I am executing the following search and it is taking a long time to execute. Is there a way to save the results of parts of a search so that when I modify the tail end I don't have to run the whole search? I.e. can I save the results of user=* | dedup _ raw
and then run those saved results through subsequent searches?
user=* | dedup _raw | transaction user date_minute date_second
To save an intermediate result, you could also use
some search | outputlookup temp.csv
and from here on start a new search with
| inputlookup temp.csv | continue search
If some search
is a complex (time-consuming) search and you just want to play around with different ways of doing it in continue search
, then this method will allow you to do so without any hassle. The only thing you may want to look out for is if the intermediate results are too numerous for a .csv file (say, some hundred thousand lines of result).
Use | outputcsv
to send to disk and then use | inputcsv
to pull back in. You can also use Tableau which has a Splunk connector so you can pull in your raw data and save to disk and then do all of the "stuff" to it from the disk image.
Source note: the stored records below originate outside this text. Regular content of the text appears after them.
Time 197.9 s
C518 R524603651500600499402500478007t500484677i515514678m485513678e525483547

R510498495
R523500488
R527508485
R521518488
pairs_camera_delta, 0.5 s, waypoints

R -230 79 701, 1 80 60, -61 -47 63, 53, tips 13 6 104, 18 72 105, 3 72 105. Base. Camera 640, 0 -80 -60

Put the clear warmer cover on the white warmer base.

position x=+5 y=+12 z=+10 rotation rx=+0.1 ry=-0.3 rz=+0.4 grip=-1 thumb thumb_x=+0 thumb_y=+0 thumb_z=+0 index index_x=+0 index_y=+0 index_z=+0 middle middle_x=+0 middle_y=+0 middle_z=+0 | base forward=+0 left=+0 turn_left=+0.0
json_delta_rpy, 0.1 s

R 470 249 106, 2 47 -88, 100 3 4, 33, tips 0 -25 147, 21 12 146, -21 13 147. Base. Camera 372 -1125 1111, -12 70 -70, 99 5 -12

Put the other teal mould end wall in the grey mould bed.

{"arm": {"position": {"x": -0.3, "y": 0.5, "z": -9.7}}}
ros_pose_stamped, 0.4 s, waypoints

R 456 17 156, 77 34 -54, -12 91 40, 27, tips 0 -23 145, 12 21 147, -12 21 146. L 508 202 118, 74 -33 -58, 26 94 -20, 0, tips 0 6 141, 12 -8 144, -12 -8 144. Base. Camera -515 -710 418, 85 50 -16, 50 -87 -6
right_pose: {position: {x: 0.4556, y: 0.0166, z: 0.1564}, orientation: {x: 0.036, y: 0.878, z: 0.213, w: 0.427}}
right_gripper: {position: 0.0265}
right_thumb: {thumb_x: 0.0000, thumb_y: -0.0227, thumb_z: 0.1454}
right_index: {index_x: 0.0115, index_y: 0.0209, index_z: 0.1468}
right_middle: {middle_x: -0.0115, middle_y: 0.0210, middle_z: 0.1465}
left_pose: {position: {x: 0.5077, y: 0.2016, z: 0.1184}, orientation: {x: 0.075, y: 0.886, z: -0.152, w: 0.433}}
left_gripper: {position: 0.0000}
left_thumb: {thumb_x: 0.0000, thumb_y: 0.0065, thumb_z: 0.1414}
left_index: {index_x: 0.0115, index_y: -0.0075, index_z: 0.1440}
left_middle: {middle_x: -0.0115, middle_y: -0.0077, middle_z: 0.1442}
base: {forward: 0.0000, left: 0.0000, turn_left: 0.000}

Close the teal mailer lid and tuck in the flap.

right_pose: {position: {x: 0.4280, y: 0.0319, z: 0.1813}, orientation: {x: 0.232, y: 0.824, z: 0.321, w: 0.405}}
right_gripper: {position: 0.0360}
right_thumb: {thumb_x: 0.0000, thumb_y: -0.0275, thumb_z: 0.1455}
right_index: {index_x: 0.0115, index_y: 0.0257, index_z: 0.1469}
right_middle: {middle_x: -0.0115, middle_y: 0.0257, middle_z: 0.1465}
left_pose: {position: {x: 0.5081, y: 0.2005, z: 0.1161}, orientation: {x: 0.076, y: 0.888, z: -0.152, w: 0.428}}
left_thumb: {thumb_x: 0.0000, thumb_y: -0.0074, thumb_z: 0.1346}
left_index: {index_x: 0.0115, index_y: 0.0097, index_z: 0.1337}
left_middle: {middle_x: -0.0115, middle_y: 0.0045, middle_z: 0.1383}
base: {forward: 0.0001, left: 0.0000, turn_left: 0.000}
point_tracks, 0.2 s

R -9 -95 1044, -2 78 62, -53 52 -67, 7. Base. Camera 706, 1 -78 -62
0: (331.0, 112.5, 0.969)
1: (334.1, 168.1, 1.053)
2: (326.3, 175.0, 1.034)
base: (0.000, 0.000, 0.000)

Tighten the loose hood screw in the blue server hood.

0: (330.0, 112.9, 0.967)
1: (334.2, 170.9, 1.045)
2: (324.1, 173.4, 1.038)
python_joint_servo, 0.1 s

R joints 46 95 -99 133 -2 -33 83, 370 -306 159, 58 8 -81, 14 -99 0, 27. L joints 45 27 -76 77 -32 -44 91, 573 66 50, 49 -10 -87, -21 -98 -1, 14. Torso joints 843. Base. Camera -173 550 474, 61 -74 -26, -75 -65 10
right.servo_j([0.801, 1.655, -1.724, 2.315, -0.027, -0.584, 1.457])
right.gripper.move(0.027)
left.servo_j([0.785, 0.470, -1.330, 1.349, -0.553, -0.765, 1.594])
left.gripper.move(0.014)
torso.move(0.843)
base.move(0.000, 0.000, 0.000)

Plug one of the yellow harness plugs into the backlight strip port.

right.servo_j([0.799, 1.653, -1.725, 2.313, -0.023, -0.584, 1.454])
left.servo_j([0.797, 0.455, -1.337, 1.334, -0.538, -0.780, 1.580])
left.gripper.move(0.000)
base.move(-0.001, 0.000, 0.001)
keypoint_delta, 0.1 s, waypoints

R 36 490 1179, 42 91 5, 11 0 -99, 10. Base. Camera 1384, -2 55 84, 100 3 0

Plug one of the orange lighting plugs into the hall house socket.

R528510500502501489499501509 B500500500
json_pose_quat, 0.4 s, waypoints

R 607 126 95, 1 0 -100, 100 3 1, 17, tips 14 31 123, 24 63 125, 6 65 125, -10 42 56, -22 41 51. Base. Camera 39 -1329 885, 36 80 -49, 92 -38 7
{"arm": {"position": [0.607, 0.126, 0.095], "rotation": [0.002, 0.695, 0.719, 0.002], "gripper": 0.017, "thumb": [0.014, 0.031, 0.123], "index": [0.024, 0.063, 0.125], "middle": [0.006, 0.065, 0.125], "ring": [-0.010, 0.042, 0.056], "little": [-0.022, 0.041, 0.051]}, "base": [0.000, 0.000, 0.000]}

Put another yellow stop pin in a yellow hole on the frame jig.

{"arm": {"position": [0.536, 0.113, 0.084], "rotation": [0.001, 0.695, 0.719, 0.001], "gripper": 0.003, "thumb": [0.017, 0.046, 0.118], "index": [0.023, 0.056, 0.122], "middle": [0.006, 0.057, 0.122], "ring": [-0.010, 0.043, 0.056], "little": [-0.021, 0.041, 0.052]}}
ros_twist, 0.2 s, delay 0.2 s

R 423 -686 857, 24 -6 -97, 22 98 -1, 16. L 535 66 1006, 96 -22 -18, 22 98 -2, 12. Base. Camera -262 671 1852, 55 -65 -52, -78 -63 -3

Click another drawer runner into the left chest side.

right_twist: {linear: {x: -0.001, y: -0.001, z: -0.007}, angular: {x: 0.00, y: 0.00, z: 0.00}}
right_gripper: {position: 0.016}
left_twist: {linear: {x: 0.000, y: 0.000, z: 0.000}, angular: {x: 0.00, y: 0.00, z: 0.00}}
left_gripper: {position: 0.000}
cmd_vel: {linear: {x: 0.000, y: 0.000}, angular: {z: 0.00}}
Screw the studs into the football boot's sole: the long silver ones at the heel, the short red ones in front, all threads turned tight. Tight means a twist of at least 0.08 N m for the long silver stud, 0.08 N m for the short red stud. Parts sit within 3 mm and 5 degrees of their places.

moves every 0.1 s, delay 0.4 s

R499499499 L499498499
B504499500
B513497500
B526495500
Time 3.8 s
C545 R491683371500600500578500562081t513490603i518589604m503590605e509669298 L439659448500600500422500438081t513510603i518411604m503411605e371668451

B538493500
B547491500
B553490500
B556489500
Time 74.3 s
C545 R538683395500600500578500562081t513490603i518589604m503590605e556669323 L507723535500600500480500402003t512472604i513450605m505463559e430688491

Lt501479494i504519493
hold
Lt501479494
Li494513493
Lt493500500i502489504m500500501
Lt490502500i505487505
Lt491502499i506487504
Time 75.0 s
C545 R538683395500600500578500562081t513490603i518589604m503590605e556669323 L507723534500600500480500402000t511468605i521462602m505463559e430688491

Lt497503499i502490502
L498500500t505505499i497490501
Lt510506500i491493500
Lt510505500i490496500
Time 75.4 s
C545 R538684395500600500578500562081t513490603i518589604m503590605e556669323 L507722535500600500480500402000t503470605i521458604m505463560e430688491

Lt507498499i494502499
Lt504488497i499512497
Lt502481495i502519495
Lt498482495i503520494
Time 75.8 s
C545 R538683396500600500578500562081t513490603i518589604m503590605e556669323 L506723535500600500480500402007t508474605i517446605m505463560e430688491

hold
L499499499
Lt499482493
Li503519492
To save an intermediate result, you could also use
some search | outputlookup temp.csv
and from here on start a new search with
| inputlookup temp.csv | continue search
If some search
is a complex (time-consuming) search and you just want to play around with different ways of doing it in continue search
, then this method will allow you to do so without any hassle. The only thing you may want to look out for is if the intermediate results are too numerous for a .csv file (say, some hundred thousand lines of result).
Thanks for this interesting suggestion.
I have tried applying this, but I'm getting strange results. Consecutive identical searched is returning different results. My suspicion is that different parts of the search is performed asynchronously, causing the data in an earlier version of temp.csv being read before the new version of temp.csv is written.
Could this be possible?
Note: I'm using "| inputlookup temp.csv" inside a subsearch. Maybe the subsearch is executed asynchronously with the main search?
UPDATE: after looking at the Splunk documentation on subsearches, I read this: "The subsearch is in square brackets and is run first. " This explains the strange behaviour.
Apply filtering as soon as possible and do not use transaction unless you have to.
Specify your index name and sourcetype because it will speed things up.
Also restrict your search by time using earliest and latest.
If you post the whole query I can try to be more specific:
index=foo sourcetype=bar user=*
| fields user date_minute date_second
| stats list(user) by date_minute, date_second
Let me know if that helps
If I only have one index and one sourcetype, will this speed things up? I want to look at all events, and not just within a time window.
Is there a way to reuse the results of a search?
Even if there's only one index and one sourcetype it's always better to be as specific as possible and apply that filter as early as possible in your query.
You can reuse the results of a search via different ways but it all depends on what you are trying to achieve, if you give us more details we might be able to help.
For instance, you can use subsearches, output and inputcsv, collect, etc.
the dedup _raw takes so long I am hoping to store its result to pipe to subesequent searches. I need to do thsi step because I have many duplicate events for some reason.
But why do you need to dedup the whole RAW event if you are then only using the following three fields: user date_minute date_second?
Doesn't the following query work for you?
index=foo sourcetype=bar user=*
| fields user date_minute date_second
| stats list(user) by date_minute, date_second
Or the alternative that uses values instead of list to remove duplicates:
index=foo sourcetype=bar user=*
| fields user date_minute date_second
| stats values(user) by date_minute, date_second
You'd probably achieve the same result by using just the stats command, which will be much faster. What is the search requirement here?
I am looking to group events by transaction. Will the stats command do this for me?
I have a lot of events. By doing user=*, I narrow it to login events since they have a user field. I end up with duplicate events, and I go through dedup. Finally i am left with events, some of which group together (i.e. password accepted and session opened). This is why I want to group as transactions: want to preserve individual events, but want to know the number of independent transactions.
It would be nice to know if there is a way to re-use the results of previous searches. Is there a way to do this?
What all field you're interested in? all the fields OR just _raw?
As @javiergn mentioned, restrict your base search by specifying index/sourcetype/source etc. To remove duplicates, group events based on user, date_minute, date_second, try this stats option.
index=blah sourcetype=blah user=* | stats latest(user) as user latest(date_minute) as date_minute latest(date_second) as date_second by _raw | stats list(_raw) as _raw by user date_minute date_second
If you want to preserve more fields add the to both the stats in similar way.